Norvig displayed a map of the world that showed the density of Google queries. He quoted "the best way to predict the future is to invent it." That came from several sources. "Search engines should be as useful as HAL 2000 in the Space Odyssey but not kill anyone."

He presented the "6 W's" of improving searching:
Who-Queries need to be customized to who you are. This requires personalization.
What-What type of information do you really want. Don't return results that you don't want.
Where-Localized results including search results from you own computer and local servers.
When-Results should be timely (current results) and fast
How-results beyond 2.5 query terms and top 10 results.
Wallet-Make it easy to buy info and goods

Topic of Who (search query personalization)

He gave the example of searching for the term Jaguar. (This is also the search example that we use) He doesn't want anything about cars, animals, or sports teams only about the Mac OS. Search results should also include results from files on his local machine and file servers. He described the value of FlikR type tagging for images and other media objects. (We should allow tagging of our image collection.) Blogs and forums are valuable if they are relevant to you. He showed an example of a lady that participates in camera and photography blogs and has averaged 200 entries a day for several years. He likes the Wikipedia because it is up to date.

Britannica encyclopedia also has errors and typos but it takes several years to get their content to market. Blogs needs search engine optimization. He likes type-ahead features that show current similar queries that others have used.

General knowledge must be understood in order to share ideas.
Communication is only effective if we have a common understanding. His example of "Water flows downhill" is that unless you understand that principle that other related ideas can't be effectively communicated. He said that artificial intelligence can play a roll in helping general knowledge become useful in conveying ideas. What Google is indexing the close captions of video to allow video to be searched.

Where
He talked about applications that use Google maps combined with other datasets. Google maps and Craigslist is a powerful combination. (We are pursuing this with our data as well.)
He talked about how years ago the "Brown Corpus" was a tool used by many to research. It had 1,000,000 words or 10 to the 6 power. The Internet is 10to the 13 power and allows research to continue on a much larger scale.

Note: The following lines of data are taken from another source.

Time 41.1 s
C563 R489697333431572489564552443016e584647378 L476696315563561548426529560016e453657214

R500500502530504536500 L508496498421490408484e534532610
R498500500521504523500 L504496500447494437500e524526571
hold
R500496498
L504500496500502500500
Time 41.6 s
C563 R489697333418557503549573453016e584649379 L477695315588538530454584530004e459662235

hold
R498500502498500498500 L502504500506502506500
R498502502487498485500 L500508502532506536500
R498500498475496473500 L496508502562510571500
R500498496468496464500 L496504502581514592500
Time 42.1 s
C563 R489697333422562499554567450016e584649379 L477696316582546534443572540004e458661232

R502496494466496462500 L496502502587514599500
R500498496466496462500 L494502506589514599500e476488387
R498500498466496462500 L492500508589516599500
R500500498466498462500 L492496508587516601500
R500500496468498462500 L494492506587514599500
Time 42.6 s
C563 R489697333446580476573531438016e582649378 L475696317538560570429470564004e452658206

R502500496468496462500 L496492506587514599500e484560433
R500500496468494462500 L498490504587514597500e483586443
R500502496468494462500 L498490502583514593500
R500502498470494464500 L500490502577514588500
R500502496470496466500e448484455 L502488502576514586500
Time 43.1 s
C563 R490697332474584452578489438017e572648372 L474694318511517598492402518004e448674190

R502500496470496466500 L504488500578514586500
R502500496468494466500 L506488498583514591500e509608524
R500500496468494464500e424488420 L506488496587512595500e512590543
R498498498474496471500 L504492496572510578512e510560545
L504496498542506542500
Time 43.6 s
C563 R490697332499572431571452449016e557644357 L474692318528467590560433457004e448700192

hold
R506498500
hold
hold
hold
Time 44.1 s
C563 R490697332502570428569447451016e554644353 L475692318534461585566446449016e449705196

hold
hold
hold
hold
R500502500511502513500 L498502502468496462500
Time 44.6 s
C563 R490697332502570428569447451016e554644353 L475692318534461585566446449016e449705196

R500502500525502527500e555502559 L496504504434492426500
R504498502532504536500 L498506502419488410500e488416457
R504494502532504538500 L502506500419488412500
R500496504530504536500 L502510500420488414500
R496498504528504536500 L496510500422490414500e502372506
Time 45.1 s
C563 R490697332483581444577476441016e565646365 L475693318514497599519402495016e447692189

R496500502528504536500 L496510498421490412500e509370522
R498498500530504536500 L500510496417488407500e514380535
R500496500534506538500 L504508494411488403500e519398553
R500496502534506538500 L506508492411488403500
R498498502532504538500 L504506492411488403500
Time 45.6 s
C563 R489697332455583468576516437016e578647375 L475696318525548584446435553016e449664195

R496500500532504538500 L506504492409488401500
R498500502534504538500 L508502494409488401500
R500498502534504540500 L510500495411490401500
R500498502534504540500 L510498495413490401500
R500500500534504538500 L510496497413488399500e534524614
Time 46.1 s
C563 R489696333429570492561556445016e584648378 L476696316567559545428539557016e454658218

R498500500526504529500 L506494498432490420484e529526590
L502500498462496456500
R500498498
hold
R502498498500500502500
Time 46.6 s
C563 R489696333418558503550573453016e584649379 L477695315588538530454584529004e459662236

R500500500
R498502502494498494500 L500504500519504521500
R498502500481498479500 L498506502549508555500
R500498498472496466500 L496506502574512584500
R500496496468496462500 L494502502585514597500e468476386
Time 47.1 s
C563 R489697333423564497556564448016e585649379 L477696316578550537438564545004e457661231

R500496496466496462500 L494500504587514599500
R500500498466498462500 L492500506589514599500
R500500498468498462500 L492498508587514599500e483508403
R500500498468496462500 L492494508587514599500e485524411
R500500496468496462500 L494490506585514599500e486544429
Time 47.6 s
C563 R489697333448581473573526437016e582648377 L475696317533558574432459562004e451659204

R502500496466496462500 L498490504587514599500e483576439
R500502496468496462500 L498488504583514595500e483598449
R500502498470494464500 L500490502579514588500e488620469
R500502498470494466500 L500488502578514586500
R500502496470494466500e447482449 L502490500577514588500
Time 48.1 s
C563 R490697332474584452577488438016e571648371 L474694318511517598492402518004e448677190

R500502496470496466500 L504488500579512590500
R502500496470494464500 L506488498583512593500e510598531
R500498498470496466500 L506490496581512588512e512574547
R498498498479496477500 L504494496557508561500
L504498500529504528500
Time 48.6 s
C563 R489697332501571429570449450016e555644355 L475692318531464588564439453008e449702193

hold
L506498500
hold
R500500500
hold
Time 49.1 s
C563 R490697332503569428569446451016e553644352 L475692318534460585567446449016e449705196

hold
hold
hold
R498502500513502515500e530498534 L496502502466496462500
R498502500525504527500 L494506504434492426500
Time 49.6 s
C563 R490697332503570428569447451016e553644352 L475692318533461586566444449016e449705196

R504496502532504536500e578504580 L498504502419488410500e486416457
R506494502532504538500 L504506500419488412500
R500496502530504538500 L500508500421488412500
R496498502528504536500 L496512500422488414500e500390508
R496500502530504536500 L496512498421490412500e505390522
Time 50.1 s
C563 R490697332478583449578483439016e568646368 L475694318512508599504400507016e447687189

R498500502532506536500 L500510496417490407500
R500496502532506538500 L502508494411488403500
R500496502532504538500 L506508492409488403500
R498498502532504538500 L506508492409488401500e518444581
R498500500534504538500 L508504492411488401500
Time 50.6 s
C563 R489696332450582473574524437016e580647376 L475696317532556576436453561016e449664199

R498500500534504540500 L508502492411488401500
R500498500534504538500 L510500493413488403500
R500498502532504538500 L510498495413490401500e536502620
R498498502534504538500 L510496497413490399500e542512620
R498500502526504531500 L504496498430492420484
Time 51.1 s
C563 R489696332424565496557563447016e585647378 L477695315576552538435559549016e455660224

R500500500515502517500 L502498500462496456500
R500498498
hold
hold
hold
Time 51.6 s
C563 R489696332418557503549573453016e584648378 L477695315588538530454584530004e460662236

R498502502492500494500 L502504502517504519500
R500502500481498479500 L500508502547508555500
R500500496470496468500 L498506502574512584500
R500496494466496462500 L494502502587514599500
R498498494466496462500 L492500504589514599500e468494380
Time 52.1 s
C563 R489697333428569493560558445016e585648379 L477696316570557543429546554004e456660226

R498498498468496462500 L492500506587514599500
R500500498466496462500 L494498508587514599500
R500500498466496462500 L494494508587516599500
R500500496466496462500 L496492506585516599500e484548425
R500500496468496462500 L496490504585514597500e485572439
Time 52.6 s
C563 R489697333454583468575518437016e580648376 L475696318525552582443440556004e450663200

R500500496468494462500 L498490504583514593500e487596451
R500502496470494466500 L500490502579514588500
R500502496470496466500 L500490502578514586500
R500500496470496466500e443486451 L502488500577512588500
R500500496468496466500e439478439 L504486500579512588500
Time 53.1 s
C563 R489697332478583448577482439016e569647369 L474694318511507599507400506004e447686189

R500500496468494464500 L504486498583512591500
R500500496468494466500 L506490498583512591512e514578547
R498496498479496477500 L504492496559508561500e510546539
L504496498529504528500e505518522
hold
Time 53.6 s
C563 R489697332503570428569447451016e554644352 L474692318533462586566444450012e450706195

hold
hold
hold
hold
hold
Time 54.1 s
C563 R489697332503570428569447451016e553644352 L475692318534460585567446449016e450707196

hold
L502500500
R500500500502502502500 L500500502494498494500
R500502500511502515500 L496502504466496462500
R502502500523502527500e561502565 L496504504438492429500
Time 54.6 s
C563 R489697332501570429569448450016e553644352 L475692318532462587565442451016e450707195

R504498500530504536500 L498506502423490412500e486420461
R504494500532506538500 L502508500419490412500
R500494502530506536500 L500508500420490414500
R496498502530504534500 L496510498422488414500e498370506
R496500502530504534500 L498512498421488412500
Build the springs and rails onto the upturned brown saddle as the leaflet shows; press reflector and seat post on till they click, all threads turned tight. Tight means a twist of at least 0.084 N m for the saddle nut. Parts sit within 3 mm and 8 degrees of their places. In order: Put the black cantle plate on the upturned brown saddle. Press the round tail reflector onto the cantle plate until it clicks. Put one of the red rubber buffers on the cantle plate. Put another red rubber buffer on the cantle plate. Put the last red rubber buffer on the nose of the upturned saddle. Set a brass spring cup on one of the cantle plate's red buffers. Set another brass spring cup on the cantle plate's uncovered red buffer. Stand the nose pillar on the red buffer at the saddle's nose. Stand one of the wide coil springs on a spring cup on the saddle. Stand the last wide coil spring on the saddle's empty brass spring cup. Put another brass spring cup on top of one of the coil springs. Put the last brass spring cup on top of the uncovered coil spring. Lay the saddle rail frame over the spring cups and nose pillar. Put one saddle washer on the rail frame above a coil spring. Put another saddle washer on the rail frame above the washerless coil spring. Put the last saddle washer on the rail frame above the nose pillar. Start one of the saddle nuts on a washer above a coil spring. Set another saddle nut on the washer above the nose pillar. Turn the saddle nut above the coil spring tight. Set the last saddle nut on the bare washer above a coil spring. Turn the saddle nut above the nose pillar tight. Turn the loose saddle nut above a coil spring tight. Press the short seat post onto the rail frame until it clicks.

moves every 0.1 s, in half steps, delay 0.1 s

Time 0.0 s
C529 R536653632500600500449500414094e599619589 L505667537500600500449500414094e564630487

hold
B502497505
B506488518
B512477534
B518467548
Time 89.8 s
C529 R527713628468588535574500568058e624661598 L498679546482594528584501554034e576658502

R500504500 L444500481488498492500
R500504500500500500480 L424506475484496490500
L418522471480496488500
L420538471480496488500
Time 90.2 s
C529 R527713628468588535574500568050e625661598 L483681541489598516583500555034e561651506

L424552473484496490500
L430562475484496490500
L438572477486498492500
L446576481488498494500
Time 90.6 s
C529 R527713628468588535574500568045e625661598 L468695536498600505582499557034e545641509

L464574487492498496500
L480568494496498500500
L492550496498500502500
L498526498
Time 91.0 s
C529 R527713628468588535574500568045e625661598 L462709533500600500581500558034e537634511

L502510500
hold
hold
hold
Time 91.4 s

Sentences that use the format "X such as Y" are great for classification of elements. For example "Phone companies such as Verizon and AT&T" let us know that AT&T and Verizon are categorized as phone companies. There are millions of sentences like on web pages.

Google's success has been because they organize the world's information and make it more accessible and useful. We have heard the expression that a picture is worth a 1,000 words-from a technology standpoint a photo or videos is significantly more expensive in terms of storage than 1,000 words, but infinitely more useful in certain disciplines. Images are currently best searched by the surrounding text (this is how we are indexing the images from Wikipedia in our own image search). However, in the near future computers should be able to interpret images for their content. Facial recognition is coming, especially with the homeland security and defense dollars being thrown at it. Currently technology is very accurate at identifying males or females in images. Google is good at removing duplicate image of the same item even if taken from different cameras at different angles under different lighting conditions. This will save space while maintaining unique images.

Google is working on technology to differentiate in searches when some types carpenter if they mean the surname or the occupation and similar problems. They are working on a feature called "Google Base" that would allow any one to upload a table or database and they will store it and serve up the data appropriately. This could facilitate genealogy and all information sharing.
(This is an area that we could also compete, more on that later.) Google has a feature called "Site Seer" that allows publishers to upload articles for publishing and searching.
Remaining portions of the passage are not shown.